Pricing Is NOT An Afterthought - Pt. 1
Pricing Is NOT An Afterthought Pt. 1 - Leading Strategies For Pricing Early In The Product Development Process
Original Whitepaper Content written by James Weaver
A leading luxury car maker performing an average of 100 additional safety tests than those performed on a non-luxury car. The company successfully sells the car in the market for $280,000. A well-known online retailer has one of the cheapest and most popular e-readers in the market at $79. What is the commonality between these two firms with wining products at different ends of the pricing spectrum? Both companies have given extensive thought to add value and pricing during the early stage of the product development process. The luxury car maker valued price and customer willingness-to-pay to determine a strong product concept that flows through subsequent phases. The high value proposition in turn helps to command a high price. On the other hand, an early pricing discussion on the e-reader helped the retailer create a robust product concept and a new product strategy-- low-priced products with a built-in feature to generate additional revenue streams by also being a live advertisement platform. Companies that incorporate pricing strategy early on are more likely to maximize the revenue potential and value of their products.

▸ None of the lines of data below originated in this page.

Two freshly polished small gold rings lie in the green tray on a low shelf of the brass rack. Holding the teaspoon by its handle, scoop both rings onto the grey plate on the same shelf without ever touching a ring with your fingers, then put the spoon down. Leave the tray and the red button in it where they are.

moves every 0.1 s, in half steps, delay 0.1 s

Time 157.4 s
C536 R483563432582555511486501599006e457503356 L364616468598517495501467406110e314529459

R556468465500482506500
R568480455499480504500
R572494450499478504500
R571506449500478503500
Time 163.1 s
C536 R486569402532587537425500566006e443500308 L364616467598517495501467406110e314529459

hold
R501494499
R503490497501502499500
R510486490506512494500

3 Pitfalls That Lead To Pricing Problems Companies typically invest in pricing and value management strategies late in the product development lifecycle, in the period just before the product launch. This trend is drive by three (3) common issues: 1. Incremental Development Mindset: Many companies believe product development means adding a new feature to an existing product. Incremental development has its place when pricing products, but companies often default to cost-based pricing. Manufacturing cost and incremental customer value generated by the improvement cannot necessarily define the optimal price. 2. Lack Of Clear Value Positioning When companies think beyond incremental product development, they often feel as though new product pricing is risky and uncertain. How should you price something that has never been sold before? Companies often rely solely upon anecdotes, gut feel and emotion to set price rather than incorporating value analytics. 3. Limited Understanding Of Pricing Impact There is a general lack of understanding around the importance of the right price for new products. Companies are comfortable making significant changes to a product's price point after launch, once the market's reaction is determined. This inconsistency generates confusion among customers and across the industry as to the true value of an offering . For any business, price is the most powerful profit driver, and pricing mistakes can have long-lasting consequences.